Organisational conflict refers to disagreements arising from genuine differences in interests, values, perspectives, or objectives between individuals or groups within the workplace. From a pluralist perspective, conflict is an inherent and natural feature of the employment relationship because employers and employees have legitimately different interests: employers seek to maximise productivity and control costs, while employees seek fair remuneration, job security, and autonomy (Edwards, cited in Torrington et al., 2024). Conflict can be individual, involving disputes between an employee and their manager over performance expectations, workload, or contractual terms, or collective, involving groups of employees or trade unions in disagreement with management over pay, conditions, or organisational change. Importantly, conflict is not inherently negative: when managed constructively through dialogue, negotiation, and compromise, it can drive organisational improvement by surfacing problems, challenging assumptions, and generating creative solutions (ACAS, 2024).

Misbehaviour, by contrast, refers to intentional actions by employees that deviate from accepted organisational norms, rules, or expectations.
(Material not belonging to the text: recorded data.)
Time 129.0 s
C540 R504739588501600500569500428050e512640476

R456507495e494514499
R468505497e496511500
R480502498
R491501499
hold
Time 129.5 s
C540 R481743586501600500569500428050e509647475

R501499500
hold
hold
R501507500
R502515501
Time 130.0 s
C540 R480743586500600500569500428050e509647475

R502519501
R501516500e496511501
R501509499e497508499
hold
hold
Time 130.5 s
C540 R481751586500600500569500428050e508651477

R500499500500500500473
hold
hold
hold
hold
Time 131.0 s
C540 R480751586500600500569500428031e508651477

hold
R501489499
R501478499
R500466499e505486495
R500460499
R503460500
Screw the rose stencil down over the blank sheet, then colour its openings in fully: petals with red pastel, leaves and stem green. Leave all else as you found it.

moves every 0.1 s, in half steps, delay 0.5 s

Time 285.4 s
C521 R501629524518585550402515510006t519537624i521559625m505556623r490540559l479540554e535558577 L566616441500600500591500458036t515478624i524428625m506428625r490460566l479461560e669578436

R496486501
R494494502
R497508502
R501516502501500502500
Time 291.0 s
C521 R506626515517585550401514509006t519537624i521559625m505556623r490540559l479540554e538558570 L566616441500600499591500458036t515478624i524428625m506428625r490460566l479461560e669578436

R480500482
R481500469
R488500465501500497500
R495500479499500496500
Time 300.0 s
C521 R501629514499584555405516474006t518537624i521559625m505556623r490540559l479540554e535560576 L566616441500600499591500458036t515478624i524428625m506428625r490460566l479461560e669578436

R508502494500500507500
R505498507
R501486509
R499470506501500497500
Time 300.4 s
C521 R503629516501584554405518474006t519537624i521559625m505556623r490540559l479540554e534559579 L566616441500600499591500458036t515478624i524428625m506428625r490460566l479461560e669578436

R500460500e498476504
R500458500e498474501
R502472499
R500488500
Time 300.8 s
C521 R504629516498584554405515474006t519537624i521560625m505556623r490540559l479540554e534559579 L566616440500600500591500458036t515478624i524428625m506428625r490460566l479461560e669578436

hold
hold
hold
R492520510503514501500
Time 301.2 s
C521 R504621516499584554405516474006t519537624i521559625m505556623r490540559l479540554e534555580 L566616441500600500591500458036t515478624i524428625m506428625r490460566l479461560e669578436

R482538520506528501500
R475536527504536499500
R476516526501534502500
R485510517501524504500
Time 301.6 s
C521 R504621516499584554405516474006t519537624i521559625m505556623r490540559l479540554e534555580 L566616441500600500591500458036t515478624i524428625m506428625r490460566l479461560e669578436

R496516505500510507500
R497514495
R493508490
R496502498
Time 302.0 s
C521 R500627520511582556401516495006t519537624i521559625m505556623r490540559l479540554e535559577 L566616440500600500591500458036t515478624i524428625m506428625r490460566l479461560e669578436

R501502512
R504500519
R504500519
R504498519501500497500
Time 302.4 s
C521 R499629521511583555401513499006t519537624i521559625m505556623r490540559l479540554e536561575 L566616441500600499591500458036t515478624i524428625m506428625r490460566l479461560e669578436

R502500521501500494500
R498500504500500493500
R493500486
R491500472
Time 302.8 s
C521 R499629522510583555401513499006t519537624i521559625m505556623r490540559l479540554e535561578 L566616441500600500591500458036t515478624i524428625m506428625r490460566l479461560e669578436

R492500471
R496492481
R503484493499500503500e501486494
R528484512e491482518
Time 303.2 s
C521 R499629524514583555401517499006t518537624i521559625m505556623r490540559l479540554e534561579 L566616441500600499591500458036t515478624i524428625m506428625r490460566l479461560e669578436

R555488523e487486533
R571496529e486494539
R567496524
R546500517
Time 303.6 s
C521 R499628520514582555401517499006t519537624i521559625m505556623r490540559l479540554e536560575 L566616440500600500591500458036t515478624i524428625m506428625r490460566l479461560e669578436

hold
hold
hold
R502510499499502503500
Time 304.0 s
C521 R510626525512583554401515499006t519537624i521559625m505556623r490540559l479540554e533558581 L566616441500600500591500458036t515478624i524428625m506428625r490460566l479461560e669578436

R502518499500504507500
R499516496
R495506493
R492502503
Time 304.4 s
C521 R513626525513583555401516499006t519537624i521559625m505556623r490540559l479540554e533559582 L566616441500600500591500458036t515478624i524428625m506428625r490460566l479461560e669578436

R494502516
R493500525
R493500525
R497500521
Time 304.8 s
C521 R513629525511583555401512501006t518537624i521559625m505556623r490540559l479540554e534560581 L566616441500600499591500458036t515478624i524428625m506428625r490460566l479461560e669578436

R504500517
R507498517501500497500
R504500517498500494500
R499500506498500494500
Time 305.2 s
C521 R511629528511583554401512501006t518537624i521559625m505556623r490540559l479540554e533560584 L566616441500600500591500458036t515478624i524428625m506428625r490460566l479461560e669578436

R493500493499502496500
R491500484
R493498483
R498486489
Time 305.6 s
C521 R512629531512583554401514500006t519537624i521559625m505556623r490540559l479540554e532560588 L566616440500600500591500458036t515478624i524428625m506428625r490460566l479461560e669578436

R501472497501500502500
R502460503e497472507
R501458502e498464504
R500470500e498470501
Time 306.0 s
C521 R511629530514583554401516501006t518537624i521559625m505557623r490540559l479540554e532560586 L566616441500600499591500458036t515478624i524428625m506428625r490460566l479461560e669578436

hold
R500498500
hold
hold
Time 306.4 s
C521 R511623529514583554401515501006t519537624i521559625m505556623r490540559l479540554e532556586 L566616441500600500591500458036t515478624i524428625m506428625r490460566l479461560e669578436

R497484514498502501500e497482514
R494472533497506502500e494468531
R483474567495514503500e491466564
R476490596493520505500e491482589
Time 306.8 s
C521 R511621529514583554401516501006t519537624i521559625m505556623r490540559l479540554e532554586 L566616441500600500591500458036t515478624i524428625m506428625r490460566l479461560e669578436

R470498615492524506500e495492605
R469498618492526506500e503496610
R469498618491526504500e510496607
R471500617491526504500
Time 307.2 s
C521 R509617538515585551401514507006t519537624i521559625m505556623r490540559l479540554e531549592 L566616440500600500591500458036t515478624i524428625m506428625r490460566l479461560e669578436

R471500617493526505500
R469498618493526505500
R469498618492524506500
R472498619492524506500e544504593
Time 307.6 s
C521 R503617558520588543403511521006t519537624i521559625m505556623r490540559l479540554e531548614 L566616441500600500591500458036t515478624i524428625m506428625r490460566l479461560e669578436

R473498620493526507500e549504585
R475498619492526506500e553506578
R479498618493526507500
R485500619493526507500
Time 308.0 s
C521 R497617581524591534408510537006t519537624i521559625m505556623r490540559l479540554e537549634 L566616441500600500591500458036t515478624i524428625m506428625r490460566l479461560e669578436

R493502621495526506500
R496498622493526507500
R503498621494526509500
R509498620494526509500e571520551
Ackroyd and Thompson (1999, cited in Torrington et al., 2024) categorise misbehaviour across four dimensions: appropriation of time (absenteeism, excessive breaks, time-wasting), appropriation of work (soldiering, deliberately working slowly, not following procedures), appropriation of product (theft, misuse of organisational resources), and appropriation of identity (insubordination, sabotage, challenging management authority). Unlike conflict, which can be open and legitimate, misbehaviour is typically covert, individually motivated, and represents a breakdown in the psychological contract rather than a disagreement about its terms.

DimensionOrganisational ConflictMisbehaviour
NatureLegitimate disagreement over interests or valuesIntentional deviation from accepted norms
VisibilityOften open and expressed through formal channelsTypically covert and individualised
ResolutionNegotiation, mediation, collective bargainingDisciplinary action, policy enforcement, cultural change
Root causeStructural: competing interests, resource allocation, changeIndividual or cultural: disengagement, grievance, poor management

The critical distinction for people professionals is that conflict requires engagement and resolution through constructive dialogue, whereas misbehaviour requires investigation and, where appropriate, corrective action. However, persistent unresolved conflict can manifest as misbehaviour: employees whose legitimate concerns are ignored may resort to covert resistance as an alternative expression of dissatisfaction (CIPD, 2024d).

AC 2.2 Assess emerging trends in the types of conflict and industrial sanctions.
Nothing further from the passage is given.